Si certains politiques veulent ouvrir un droit opposable à la mort, qu’ils l’assument pleinement, sans instrumentaliser la profession médicale. Rien ne s’opposerait à ce que la distribution de potions mortifères soit réalisée dans un bureau idoine des mairies avec les garanties qu’ils estimeraient nécessaires. Le cyanure était largement distribué pendant la guerre aux agents de la France libre parachutés sur l’hexagone sans qu’aient eu à intervenir des médecins dans la décision ultime que ces agents avaient éventuellement à prendre. Apprendre à pratiquer une euthanasie requiert 10 minutes de formation. Décider de ce qu’est un juste soin dans un dialogue soignant-soigné permanent et de qualité requiert 10 ans de formation et au moins autant de pratique clinique quotidienne.

L’euthanasie est une revendication individuelle qui est supposée renforcer l’autonomie de la personne aux dépens de la loi morale du groupe. La loi Leonetti du 22 avril 2005 et les justes compléments décidés par la mission parlementaire permettent d’arriver à un équilibre harmonieux entre ces deux considérations antagonistes. Le paradoxe veut que dans ce dossier, la gauche, en militant pour la légalisation de l’euthanasie, est à contre-emploi de ses valeurs traditionnelles. Ceci illustre bien comment des parcours singuliers et des histoires individuelles peuvent influencer le sens du bien commun. Par nature, la loi est là pour protéger les personnes et régler la vie en société. Elle ne peut pas faire office de thérapie individuelle. Ceux de ses ténors politiques qui soutiennent la légalisation de l’euthanasie et qui mettent parfois les moyens publics dont ils sont les gestionnaires à la disposition des promoteurs de cette idée (on fait référence ici à la réception des représentants de l’ADMD mondiale dans les locaux de la région Ile de France et de la mairie de Paris les 30 et 31 octobre 2008), seraient bien inspirés de réfléchir posément aux enjeux éthiques, sociaux et économiques de cette problématique avant de s’avancer plus avant dans ce combat aussi absurde qu’inutile.

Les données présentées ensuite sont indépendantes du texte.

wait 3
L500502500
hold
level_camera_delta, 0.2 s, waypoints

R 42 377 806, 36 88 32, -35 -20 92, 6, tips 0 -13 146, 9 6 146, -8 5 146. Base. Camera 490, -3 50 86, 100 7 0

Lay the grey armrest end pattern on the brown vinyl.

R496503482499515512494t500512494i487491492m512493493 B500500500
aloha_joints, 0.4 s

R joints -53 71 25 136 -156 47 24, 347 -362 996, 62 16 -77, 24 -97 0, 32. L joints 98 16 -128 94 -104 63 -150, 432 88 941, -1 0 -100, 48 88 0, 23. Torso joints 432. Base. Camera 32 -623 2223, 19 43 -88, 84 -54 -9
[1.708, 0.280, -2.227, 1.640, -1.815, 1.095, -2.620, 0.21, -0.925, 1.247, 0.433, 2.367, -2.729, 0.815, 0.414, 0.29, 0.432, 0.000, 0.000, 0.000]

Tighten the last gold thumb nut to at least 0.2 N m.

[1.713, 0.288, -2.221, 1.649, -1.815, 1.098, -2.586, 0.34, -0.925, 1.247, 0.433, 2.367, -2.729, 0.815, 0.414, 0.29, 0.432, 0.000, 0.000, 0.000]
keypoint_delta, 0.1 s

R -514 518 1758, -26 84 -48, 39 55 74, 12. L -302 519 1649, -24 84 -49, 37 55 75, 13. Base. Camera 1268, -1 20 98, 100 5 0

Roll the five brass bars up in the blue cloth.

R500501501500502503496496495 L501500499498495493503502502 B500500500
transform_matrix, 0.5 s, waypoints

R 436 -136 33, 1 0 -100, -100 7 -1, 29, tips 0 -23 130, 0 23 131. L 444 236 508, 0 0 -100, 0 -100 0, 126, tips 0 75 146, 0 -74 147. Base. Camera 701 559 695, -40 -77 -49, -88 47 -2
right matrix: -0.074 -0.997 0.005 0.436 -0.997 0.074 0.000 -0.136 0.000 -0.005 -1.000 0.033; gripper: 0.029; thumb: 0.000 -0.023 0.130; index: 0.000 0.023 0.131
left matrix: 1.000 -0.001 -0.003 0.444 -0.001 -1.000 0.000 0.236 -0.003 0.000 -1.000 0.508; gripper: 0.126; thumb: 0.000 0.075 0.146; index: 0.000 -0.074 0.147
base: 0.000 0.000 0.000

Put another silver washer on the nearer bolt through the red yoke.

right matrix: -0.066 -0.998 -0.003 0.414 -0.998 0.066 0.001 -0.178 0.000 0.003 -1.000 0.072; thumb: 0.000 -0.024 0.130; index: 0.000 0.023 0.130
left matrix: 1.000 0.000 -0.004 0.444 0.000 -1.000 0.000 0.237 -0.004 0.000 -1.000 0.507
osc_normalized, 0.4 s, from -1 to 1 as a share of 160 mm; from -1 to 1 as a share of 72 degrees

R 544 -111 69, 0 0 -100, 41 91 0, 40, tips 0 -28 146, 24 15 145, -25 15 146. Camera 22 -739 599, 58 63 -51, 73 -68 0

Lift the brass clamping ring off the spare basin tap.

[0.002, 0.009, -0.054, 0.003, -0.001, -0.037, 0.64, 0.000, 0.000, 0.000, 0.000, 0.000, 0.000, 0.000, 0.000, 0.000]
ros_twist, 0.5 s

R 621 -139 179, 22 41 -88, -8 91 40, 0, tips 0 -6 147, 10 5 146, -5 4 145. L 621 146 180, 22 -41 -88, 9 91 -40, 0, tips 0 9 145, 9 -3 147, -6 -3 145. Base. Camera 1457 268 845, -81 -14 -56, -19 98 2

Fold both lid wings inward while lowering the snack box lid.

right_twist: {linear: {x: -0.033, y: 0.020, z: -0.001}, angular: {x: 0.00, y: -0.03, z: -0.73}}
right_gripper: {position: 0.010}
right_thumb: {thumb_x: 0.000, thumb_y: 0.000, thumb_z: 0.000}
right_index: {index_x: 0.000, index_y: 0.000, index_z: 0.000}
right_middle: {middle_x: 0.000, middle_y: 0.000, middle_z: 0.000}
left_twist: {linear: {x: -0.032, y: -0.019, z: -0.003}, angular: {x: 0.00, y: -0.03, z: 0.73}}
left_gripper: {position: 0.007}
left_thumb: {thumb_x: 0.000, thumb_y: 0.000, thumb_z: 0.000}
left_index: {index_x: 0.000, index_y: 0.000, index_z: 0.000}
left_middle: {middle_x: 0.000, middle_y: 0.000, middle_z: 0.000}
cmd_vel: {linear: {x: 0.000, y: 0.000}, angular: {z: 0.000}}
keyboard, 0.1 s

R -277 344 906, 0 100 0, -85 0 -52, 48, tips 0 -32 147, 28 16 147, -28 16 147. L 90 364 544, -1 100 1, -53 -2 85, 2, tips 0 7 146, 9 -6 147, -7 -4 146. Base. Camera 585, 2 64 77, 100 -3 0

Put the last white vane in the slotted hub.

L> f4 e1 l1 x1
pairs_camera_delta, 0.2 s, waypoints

En confirmant et en renforçant son choix, la France est fidèle à son héritage historique liée aux Lumières et aux droits de l’homme. Sur ce sujet de société, qui porte les prémisses de ce que sera le lien social de demain, notre pays montre à l’Europe la voie d’une législation juste et équilibrée sur la fin de vie. Plaçant en tête de ses réflexions l’attention à la personne, il ne fait plus aucun doute qu’elle bat en brèche l’argument fallacieux qui voudrait que certains de nos voisins aient des législations plus « avancées » que nous dans ce domaine. Le bilan de ces législations montre que l’euthanasie n’est pas un progrès mais est une régression tant sur le plan humain, familial et trans-générationnel que médical. Les hommes en blanc ne doivent pas se transformer en hommes en noir.

 

1 S. Fischer et al, «Suicide assisted by two Swiss right-to-die organisations», in Journal of Medical Ethics, 2008 ;34:810-814.